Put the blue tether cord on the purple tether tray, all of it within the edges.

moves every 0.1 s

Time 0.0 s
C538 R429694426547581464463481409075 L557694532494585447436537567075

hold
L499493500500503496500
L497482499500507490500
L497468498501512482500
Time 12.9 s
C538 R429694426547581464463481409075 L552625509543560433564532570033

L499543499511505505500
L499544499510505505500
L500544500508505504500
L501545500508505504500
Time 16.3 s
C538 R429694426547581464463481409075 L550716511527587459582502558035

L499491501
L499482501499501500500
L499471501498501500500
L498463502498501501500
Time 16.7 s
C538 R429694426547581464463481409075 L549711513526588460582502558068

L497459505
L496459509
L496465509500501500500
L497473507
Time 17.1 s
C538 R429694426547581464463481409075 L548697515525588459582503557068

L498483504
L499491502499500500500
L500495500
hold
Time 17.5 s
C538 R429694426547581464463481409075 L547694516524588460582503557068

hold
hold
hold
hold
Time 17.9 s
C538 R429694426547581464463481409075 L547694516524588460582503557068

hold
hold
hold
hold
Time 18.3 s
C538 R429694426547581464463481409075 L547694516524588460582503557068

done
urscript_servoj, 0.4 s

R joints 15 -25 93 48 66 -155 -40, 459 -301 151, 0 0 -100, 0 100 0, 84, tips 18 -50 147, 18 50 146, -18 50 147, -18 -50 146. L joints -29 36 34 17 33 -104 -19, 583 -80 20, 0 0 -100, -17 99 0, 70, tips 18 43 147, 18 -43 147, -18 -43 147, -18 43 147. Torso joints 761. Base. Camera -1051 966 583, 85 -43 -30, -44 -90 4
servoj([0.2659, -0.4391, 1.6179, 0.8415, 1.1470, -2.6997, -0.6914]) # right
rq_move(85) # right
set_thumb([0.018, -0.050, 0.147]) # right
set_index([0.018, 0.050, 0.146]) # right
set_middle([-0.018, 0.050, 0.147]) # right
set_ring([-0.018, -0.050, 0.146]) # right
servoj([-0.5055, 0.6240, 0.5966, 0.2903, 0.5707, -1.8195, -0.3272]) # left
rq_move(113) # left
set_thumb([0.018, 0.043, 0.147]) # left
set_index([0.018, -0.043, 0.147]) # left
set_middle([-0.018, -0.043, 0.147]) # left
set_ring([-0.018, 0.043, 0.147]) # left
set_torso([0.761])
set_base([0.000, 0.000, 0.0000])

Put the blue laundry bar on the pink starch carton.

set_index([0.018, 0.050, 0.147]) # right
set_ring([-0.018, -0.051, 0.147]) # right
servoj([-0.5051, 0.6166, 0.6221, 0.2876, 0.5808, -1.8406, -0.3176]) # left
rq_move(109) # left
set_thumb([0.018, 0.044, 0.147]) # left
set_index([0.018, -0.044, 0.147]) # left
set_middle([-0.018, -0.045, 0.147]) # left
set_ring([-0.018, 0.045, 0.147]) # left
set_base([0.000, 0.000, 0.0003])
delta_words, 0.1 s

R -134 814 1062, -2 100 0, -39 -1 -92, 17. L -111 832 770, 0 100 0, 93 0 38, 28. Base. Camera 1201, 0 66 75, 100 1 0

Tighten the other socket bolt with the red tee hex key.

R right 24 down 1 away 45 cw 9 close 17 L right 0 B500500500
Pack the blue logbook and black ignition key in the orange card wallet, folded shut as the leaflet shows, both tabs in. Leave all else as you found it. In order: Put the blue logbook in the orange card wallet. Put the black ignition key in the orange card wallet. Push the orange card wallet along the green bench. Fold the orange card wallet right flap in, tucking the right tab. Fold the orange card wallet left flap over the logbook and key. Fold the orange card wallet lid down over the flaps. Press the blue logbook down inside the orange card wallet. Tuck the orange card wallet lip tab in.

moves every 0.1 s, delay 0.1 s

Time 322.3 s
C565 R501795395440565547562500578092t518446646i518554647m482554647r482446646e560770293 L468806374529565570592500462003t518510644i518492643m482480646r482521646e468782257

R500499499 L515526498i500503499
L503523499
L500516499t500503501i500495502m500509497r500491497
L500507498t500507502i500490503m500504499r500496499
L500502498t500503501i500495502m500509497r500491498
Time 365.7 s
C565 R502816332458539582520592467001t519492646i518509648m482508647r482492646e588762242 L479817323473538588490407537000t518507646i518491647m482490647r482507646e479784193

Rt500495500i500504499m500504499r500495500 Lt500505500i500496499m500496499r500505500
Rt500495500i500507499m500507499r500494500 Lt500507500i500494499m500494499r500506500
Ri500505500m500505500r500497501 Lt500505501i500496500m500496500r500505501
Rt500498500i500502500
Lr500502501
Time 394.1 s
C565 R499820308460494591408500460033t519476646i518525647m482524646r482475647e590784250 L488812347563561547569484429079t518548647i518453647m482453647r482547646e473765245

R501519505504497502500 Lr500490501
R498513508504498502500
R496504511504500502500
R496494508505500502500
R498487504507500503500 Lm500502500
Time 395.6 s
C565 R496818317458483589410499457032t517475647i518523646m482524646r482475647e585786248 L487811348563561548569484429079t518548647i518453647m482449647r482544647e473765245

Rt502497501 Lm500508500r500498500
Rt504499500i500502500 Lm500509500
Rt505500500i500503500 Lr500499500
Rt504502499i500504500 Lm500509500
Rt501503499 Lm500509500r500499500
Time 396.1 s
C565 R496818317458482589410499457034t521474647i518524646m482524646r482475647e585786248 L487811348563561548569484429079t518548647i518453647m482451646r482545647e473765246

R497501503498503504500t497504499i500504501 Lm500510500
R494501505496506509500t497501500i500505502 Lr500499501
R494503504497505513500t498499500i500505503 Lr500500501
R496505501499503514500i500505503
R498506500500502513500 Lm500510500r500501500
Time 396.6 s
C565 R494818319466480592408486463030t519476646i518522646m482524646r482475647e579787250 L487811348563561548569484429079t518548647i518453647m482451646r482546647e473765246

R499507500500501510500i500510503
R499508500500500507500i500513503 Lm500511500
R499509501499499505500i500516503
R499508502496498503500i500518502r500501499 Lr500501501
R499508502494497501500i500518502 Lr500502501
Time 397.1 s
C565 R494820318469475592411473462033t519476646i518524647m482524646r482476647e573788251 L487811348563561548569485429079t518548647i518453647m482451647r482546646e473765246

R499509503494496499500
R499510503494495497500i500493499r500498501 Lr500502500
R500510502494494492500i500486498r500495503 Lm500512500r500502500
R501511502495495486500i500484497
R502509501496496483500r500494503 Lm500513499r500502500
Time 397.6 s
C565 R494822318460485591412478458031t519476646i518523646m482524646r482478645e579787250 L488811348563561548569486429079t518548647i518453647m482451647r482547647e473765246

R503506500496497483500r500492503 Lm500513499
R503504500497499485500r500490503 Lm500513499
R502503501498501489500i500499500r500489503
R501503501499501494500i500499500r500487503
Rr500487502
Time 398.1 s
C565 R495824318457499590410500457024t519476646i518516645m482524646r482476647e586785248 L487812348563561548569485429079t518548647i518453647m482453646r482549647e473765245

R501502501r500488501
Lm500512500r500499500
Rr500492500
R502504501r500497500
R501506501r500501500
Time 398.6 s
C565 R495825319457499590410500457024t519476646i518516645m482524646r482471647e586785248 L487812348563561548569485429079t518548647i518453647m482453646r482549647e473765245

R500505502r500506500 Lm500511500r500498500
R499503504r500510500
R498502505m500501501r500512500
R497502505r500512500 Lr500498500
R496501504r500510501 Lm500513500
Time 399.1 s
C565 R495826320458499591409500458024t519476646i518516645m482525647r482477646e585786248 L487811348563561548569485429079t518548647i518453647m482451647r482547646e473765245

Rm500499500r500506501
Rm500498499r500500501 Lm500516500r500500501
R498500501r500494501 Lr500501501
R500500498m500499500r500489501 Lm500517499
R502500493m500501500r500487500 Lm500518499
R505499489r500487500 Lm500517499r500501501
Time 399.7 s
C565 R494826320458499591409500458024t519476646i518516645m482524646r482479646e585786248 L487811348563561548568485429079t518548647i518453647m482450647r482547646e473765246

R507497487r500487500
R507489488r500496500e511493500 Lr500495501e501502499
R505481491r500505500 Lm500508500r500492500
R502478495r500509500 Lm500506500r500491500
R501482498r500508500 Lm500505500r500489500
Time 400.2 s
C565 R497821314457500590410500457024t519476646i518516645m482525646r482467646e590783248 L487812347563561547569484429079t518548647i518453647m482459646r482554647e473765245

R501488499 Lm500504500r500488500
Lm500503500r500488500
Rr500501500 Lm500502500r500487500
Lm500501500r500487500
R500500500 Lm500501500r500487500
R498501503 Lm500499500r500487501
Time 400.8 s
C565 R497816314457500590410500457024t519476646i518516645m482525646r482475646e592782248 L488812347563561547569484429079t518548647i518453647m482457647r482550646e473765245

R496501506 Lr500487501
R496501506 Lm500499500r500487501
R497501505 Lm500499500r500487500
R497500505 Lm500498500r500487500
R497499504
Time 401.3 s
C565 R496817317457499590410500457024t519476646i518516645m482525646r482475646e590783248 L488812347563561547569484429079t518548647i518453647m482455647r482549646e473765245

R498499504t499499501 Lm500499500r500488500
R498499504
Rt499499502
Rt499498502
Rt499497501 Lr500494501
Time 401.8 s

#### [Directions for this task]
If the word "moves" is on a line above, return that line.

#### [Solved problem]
moves every 0.1 s
moves every 0.1 s, delay 0.1 s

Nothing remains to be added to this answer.